Peddi (2026): Ram Charan’s Physicality Anchors Ambitious Rural Sports Drama
A wrestler’s fist crashes against packed earth in 1980s rural Andhra Pradesh, and with it comes the weight of an entire village’s dignity. Peddi Pehelwan becomes the vessel through which a fractured community reasserts its identity, through wrestling, through cricket, through the stubborn refusal to surrender to a more powerful rival. Director Buchi Babu Sana constructs a sports drama with real architectural ambition, though the scaffolding occasionally buckles under its own weight.
This is a film that understands the grammar of athletic struggle as a language for social cohesion. Yet at over three hours, it asks patience from viewers before it fully earns their investment.

Ram Charan’s Physical Authority in a Village Wrestler’s Frame
Ram Charan carries the film with the kind of embodied presence that only emerges when an actor commits to the physical vocabulary of his character. His Peddi doesn’t simply fight; he moves with the weight of communal expectation. The role demands physicality and village-leader gravitas, and Charan supplies both, making the wrestler’s body a readable text for pride and sacrifice. His screen presence grounds the film’s ambition when the screenplay threatens to drift.

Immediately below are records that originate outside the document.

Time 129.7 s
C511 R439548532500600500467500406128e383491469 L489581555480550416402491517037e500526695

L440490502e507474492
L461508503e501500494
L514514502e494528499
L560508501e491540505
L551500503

Buchi Babu Sana’s Premise vs. Its Screenplay Execution
The director plants his narrative in genuinely fertile soil, a rural sports drama where athletic victory equals social resistance. The premise linking wrestling and cricket to village identity is structurally sound. However, the screenplay that scaffolds this premise drew criticism for its execution, and the runtime of 3 hours 7 minutes compounds the problem. At this length, the film requires tighter construction to sustain momentum.

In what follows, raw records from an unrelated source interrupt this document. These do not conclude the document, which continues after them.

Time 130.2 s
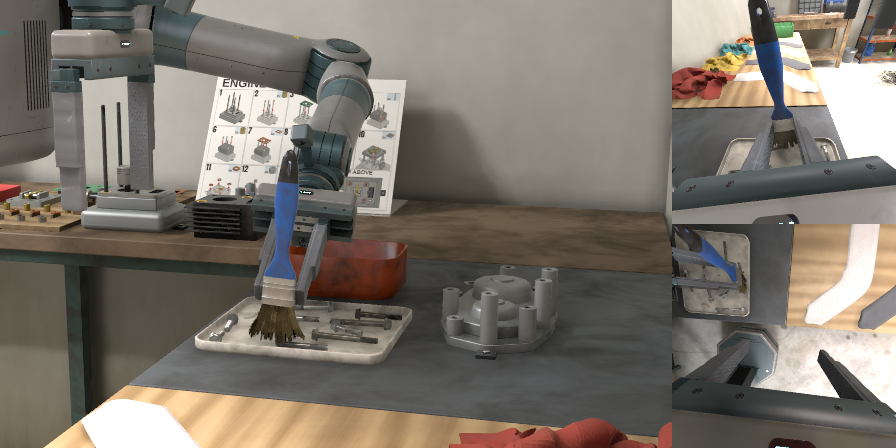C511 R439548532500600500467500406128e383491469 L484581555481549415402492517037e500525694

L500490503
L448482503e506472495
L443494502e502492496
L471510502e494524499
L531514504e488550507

Sports Drama Mechanics and Rival-Driven Conflict
Sana uses athletic competition as the primary engine of narrative tension, which is the right choice for this material. The plot hinges on Peddi mobilizing his village through wrestling and cricket to challenge a more powerful antagonist. This structure, conflict resolved through physicality and collective action, provides real dramatic stakes.
The cricket element broadens the sports framework beyond wrestling alone, widening the pool of village participants and deepening the sense of collective resistance. Rural Andhra Pradesh in the 1980s becomes more than setting; it becomes the film’s thematic partner. Community identity and self-respect are asserted through athletic struggle, not through dialogue alone.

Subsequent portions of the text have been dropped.